Le Jobbik, qui ne parvenait pas à gagner du terrain sur la base d'un programme d'extrême droite, s'est recentré, alors même que le Premier ministre Viktor Orban évoluait vers une droite plus radicale, avec ses mesures anti-migrants.
Mais le scrutin du 8 avril dernier a permis à Viktor Orban de rempiler pour un troisième mandat avec une majorité des deux-tiers au parlement magyar.
Le vice-président du Jobbik, Laszlo Toroczkai, âgé de 40 ans, a annoncé à la presse la création d'une nouvelle plateforme plus radicale et a donné aux dirigeants du parti jusqu'au 23 juin pour l'intégrer à la politique du parti.
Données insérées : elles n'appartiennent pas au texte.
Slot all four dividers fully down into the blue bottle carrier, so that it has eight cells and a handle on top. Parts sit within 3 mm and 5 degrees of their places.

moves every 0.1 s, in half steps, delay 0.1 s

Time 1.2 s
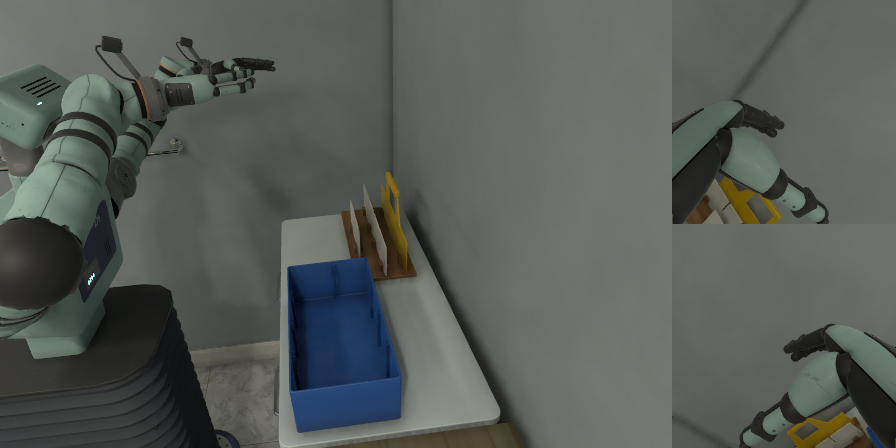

"S'ils ne négocient pas avec nous, ou qu'ils rejettent la plateforme, cela pourrait mener à une scission, qui serait dommageable pour le Jobbik", a-t-il dit.
Cette nouvelle ligne radicale intègre des mesures fidèles aux idées initiales du parti, comme la fin de l'immigration, une ligne plus dure envers la communauté Roms et le soutien des minorités hongroises des pays voisins.
Les résultats décevants lors des législatives ont contraint le président du Jobbik, Gabor Vona, à démissionner.
Lors d'un congrès du parti début mai, Tamas Sneider, un modéré de 45 ans, a remporté 53,8% des suffrages devant Laszlo Toroczkai, avec 46,2% des voix.
"Ces 46% obligent le parti à s'engager avec (notre) plateforme, qui englobe près de la moitié des membres du parti", estime le candidat malheureux à la direction de la formation d'extrême-droite.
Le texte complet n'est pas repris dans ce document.